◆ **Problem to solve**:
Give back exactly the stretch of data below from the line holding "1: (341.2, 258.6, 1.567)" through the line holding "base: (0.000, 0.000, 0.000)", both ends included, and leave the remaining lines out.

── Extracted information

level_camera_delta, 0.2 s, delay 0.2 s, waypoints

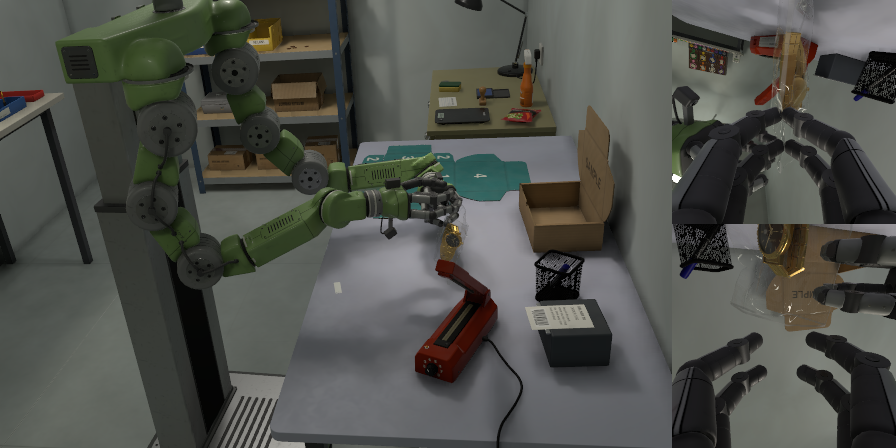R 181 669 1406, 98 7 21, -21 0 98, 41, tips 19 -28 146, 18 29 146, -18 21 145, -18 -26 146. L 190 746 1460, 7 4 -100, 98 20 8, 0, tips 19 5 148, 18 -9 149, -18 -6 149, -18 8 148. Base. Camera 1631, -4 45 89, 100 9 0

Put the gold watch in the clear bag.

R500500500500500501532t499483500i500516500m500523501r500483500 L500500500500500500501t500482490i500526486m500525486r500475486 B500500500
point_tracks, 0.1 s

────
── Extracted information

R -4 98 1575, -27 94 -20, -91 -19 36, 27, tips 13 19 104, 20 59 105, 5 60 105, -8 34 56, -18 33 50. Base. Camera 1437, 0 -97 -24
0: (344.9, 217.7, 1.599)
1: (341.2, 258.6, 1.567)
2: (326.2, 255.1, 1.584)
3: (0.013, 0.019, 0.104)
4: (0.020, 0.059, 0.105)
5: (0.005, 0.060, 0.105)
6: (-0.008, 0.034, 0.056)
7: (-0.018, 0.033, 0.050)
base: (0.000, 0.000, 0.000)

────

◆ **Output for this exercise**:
1: (341.2, 258.6, 1.567)
2: (326.2, 255.1, 1.584)
3: (0.013, 0.019, 0.104)
4: (0.020, 0.059, 0.105)
5: (0.005, 0.060, 0.105)
6: (-0.008, 0.034, 0.056)
7: (-0.018, 0.033, 0.050)
base: (0.000, 0.000, 0.000)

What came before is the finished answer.